SIMBAD references

The surface-density profiles (SDPs) of dense filaments, in particular those traced by dust emission, appear to be well fit with Plummer profiles, i.e. Σ(b) = Σ_B + Σ_O{1 + [b/w_O]²}^[1–p]/2. Here, Σ_B is the background surface density; Σ_B + Σ_O is the surface density on the filament spine; b is the impact parameter of the line-of-sight relative to the filament spine; w_O is the Plummer scale-length (which for fixed p is exactly proportional to the full width at half-maximum, w_O= FWHM/2{2^2/[p–1]-1} ^1/2); and p is the Plummer exponent (which reflects the slope of the SDP away from the spine).
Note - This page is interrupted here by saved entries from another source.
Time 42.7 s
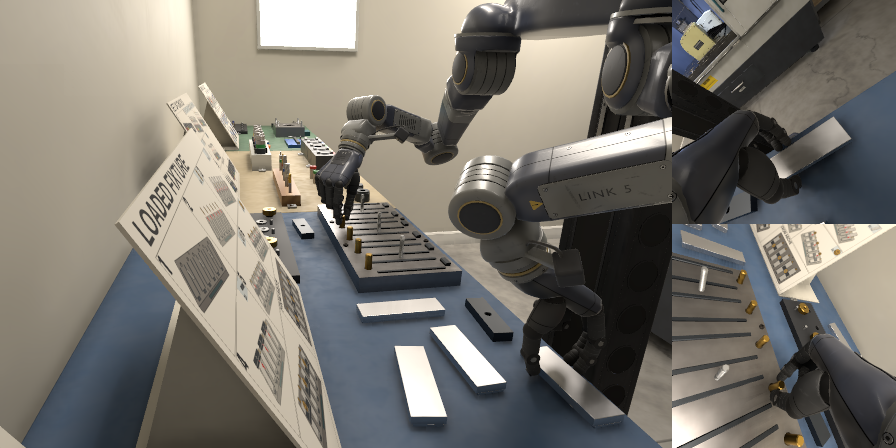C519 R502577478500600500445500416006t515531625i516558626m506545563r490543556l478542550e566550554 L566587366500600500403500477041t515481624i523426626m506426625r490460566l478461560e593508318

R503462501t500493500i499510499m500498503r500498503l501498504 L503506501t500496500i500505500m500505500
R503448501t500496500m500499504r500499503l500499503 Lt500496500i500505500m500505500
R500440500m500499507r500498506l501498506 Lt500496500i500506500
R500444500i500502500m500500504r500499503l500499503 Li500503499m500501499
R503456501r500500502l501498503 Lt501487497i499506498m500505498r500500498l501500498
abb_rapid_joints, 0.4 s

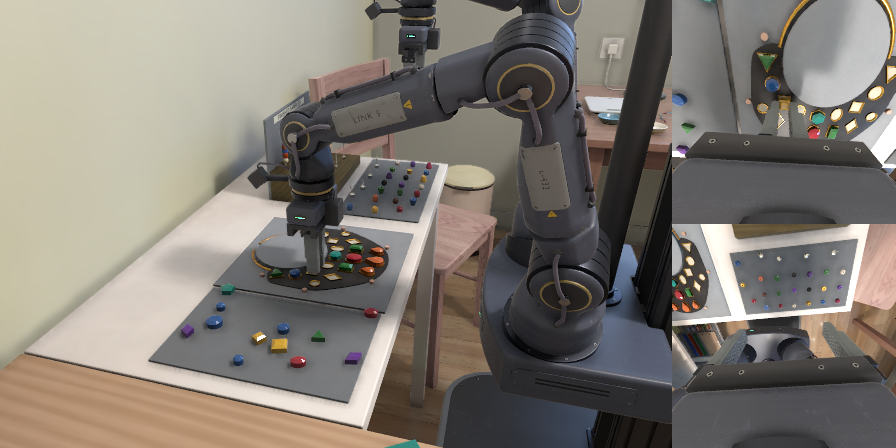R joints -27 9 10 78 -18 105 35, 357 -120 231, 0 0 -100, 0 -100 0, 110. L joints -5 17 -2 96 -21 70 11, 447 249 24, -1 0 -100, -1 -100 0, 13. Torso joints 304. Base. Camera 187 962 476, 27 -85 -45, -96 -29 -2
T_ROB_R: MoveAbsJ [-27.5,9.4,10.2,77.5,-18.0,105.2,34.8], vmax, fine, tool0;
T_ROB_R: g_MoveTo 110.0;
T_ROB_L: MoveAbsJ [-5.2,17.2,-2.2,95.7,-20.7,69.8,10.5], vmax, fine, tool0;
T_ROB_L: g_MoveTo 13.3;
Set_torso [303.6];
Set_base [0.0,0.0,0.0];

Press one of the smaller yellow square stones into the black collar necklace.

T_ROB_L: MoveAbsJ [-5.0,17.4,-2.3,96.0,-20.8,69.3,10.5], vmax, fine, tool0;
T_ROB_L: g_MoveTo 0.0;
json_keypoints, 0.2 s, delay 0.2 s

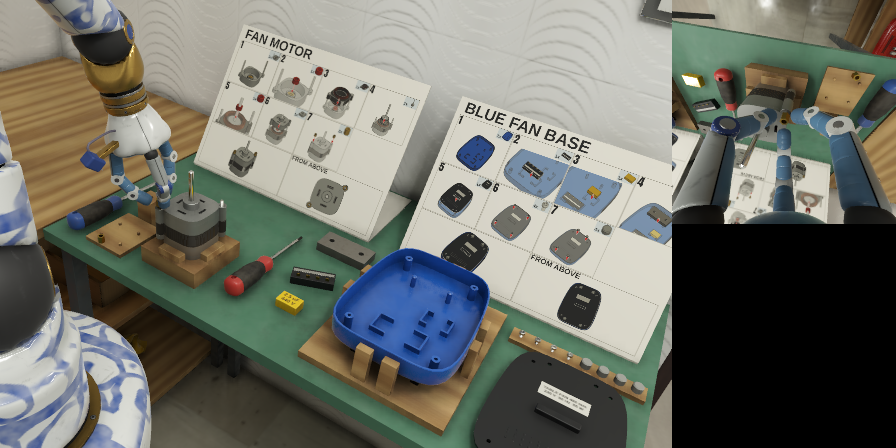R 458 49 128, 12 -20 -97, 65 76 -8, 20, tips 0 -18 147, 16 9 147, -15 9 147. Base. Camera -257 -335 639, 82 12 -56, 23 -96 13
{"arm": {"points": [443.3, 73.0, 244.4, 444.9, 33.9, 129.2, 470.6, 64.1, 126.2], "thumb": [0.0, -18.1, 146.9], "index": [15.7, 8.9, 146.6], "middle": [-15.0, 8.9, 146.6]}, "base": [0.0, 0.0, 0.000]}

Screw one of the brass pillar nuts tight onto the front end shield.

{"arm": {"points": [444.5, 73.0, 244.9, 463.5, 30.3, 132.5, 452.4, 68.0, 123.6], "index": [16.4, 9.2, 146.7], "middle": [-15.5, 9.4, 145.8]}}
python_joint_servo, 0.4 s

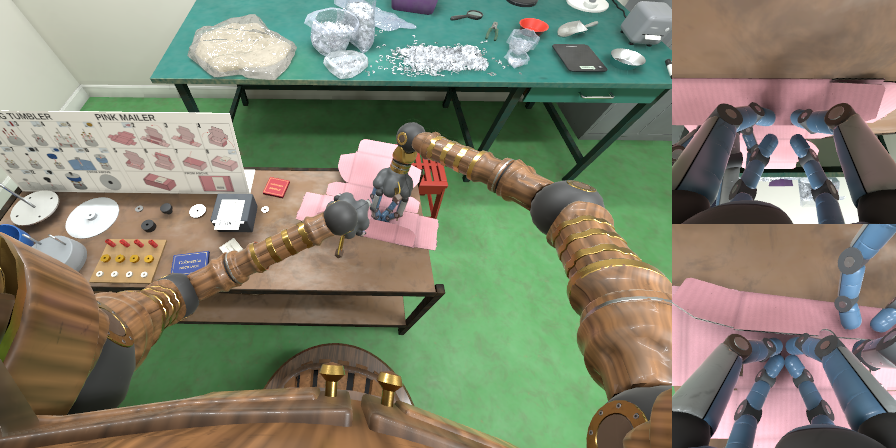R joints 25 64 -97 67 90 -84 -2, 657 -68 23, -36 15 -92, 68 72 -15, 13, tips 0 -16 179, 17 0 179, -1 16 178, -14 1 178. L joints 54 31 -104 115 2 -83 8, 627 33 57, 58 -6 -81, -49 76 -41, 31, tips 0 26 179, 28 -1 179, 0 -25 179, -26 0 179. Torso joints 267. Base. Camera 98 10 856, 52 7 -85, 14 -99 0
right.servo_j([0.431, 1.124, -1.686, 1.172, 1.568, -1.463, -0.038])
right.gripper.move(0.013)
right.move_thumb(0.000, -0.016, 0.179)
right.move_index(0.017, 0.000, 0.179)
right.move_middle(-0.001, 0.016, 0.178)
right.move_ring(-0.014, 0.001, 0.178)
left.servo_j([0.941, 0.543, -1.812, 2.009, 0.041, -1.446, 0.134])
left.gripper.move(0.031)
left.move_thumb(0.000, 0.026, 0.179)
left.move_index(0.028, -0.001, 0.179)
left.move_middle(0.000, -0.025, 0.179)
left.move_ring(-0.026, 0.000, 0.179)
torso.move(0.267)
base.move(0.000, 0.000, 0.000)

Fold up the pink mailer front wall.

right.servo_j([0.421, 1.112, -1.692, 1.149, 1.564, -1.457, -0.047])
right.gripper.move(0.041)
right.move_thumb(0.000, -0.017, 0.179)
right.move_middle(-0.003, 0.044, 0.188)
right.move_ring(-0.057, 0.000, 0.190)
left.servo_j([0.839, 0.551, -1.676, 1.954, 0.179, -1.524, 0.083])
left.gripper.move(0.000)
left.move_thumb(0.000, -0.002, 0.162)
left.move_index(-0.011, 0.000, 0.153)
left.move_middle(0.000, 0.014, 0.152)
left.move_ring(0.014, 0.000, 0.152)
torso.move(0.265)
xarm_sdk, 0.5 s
In order to improve signal to noise, it is standard practice to average the observed surface densities along a section of the filament, or even along its whole length, before fitting the profile. We show that, if filaments do indeed have intrinsic Plummer profiles with exponent p_INTRINSIC, but there is a range of w_O values along the length of the filament (and secondarily a range of Σ_B values), the value of the Plummer exponent, p_FIT, estimated by fitting the averaged profile, may be significantly less than p_INTRINSIC. The decrease, Δp = p_INTRINSIC - p_FIT, increases monotonically (i) with increasing p_INTRINSIC; (ii) with increasing range of w_O values; and (iii) if (but only if) there is a finite range of w_O values, with increasing range of Σ_B values. For typical filament parameters, the decrease is insignificant if p_INTRINSIC = 2 (0.05 <= Δp <= 0.10), but for p_INTRINSIC = 3, it is larger (0.18 <= Δp <= 0.50), and for p_INTRINSIC = 4, it is substantial (0.50 <= Δp <= 1.15). On its own, this effect is probably insufficient to support a value of p_INTRINSIC much greater than p_FIT ≃ 2, but it could be important in combination with other effects.